Et si Vous Vous reconnaissez,
alors peut-être que ce lieu était vôtre avant même que je l’écrive.
Il était une fois,
une île que presque personne ne voyait.
Elle n’était pas grande.
Mais elle respirait.
Doucement.
Comme un secret qu’on n’avait jamais osé ouvrir.
Elle flottait à distance.
Ni loin, ni proche.
Toujours juste à côté du monde,
mais jamais tout à fait à lui.
Quand la rumeur montait,
elle se faisait silence.
Et quand le silence durait,
elle attendait.
Elle ne cherchait ni visiteurs,
ni conquérants.
Elle rêvait d’une seule Présence.
Une Femme.
Une vraie.
Pas douce.
Pas passante.
Une Reine.
Quelqu’un qui viendrait non pour la découvrir,
mais pour la gouverner.
Quelqu’un dont le regard suffirait à faire plier la lumière,
et dont les mains sauraient tracer des lois sur sa peau.
Si l’amour était vrai,
si la Reine venait avec l’intention de rester,
alors l’île s’ouvrirait.
Et elle vivrait pour Elle.
Mais ce que la Reine ne savait pas encore,
c’est que ce royaume, une fois offert,
donne aussi la vie à celle qui le prend.
Il devient refuge.
Il devient source.
Il devient arme et miroir.
Et rien, après cela, ne peut être comme avant.

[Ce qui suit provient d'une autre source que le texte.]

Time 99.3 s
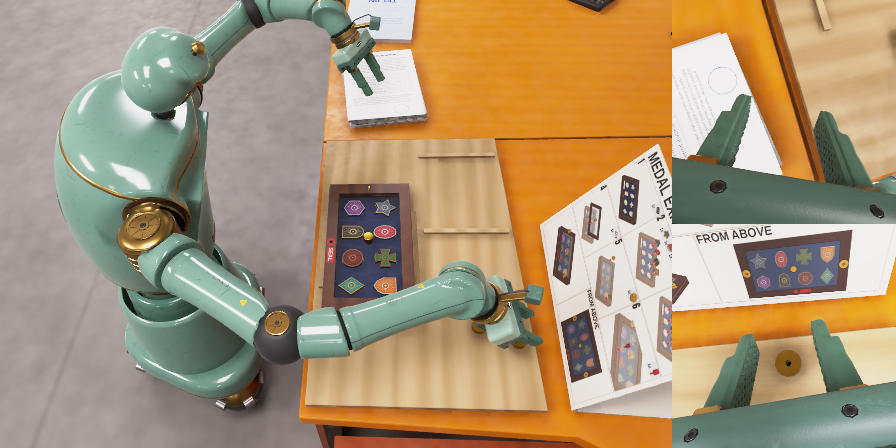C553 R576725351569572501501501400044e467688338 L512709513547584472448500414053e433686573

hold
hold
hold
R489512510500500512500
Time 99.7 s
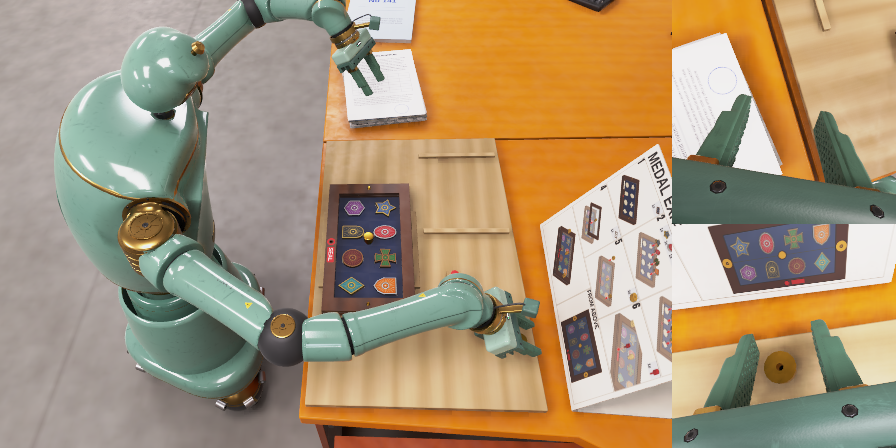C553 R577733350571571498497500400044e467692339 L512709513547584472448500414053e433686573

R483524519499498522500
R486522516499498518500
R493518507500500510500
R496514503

Un jour pourtant, une Femme s’est approchée.
Elle n’a pas pris la terre.
Mais elle a scellé l’entrée.
Autour de son serviteur, elle a passé un anneau d’acier.

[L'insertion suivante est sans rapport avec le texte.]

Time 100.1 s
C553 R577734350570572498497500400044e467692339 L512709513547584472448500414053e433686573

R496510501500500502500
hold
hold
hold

Une cage fine, précise, consentie.
Un sceau d’amour.
D’obéissance.
De foi.
Et le cœur de l’île a battu plus fort.
Elle était peut-être celle qui resterait.
Peut-être celle qui marquerait les pierres et les jours.
Mais un soir, le ciel s’est noirci.
Le vent s’est levé.
L’île s’est tendue, offerte, prête à être tenue.
Et la Reine… a reculé.
Il n’y avait besoin ni de violence, ni de cris.
Seulement qu’une voix se lève, qu’une main se pose, qu’un ordre calme traverse la tempête.
Mais rien n’est venu.
Le Royaume a vacillé.
Et l’île, dans le chaos, a compris
qu’elle ne pouvait s’offrir à une couronne qui tremble.
Quand la Reine est revenue avec l’éclaircie,
le ciel était clair.
Le vent était tombé.
Mais l’île s’était refermée.
Depuis, elle ne s’agite plus.
Elle ne supplie pas.
Elle ne promet rien.
Elle attend.
Avec cette patience que seuls les territoires inviolés peuvent encore offrir.
Elle sait qu’un jour,
une Femme viendra,
avec l’amour pour sève,
et l’autorité pour souffle.
Et alors, elle s’inclinera.
Sans retour.
Et vivra pour Elle.
Et sa Reine, à travers elle,
connaîtra enfin la puissance tranquille
d’un royaume à genoux.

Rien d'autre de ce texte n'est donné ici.